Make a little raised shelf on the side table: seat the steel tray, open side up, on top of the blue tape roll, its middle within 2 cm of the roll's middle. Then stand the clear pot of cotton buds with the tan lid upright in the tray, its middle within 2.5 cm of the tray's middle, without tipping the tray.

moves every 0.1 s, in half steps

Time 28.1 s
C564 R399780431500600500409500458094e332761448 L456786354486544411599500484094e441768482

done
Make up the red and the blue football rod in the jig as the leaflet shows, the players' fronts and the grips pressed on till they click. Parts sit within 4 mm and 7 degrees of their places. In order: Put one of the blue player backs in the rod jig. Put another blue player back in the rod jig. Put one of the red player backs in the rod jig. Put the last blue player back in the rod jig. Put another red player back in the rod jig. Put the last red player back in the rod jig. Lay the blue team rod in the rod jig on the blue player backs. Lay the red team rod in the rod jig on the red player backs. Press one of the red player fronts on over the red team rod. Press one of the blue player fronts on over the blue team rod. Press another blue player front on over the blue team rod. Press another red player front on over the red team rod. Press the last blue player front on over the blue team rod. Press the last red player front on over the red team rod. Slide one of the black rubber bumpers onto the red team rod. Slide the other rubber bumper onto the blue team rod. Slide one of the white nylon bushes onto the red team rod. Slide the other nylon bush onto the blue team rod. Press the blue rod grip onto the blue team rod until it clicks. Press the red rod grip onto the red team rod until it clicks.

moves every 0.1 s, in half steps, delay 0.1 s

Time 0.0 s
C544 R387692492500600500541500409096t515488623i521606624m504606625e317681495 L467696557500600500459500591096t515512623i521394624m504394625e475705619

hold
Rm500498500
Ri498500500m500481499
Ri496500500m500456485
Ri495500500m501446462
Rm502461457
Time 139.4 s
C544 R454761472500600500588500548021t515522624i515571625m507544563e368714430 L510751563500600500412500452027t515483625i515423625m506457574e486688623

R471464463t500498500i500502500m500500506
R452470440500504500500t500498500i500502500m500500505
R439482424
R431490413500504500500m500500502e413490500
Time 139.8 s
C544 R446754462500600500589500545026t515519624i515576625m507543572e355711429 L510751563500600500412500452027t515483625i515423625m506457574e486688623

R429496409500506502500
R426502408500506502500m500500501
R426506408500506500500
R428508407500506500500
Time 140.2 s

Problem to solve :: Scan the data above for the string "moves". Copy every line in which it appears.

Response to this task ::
moves every 0.1 s, in half steps
moves every 0.1 s, in half steps, delay 0.1 s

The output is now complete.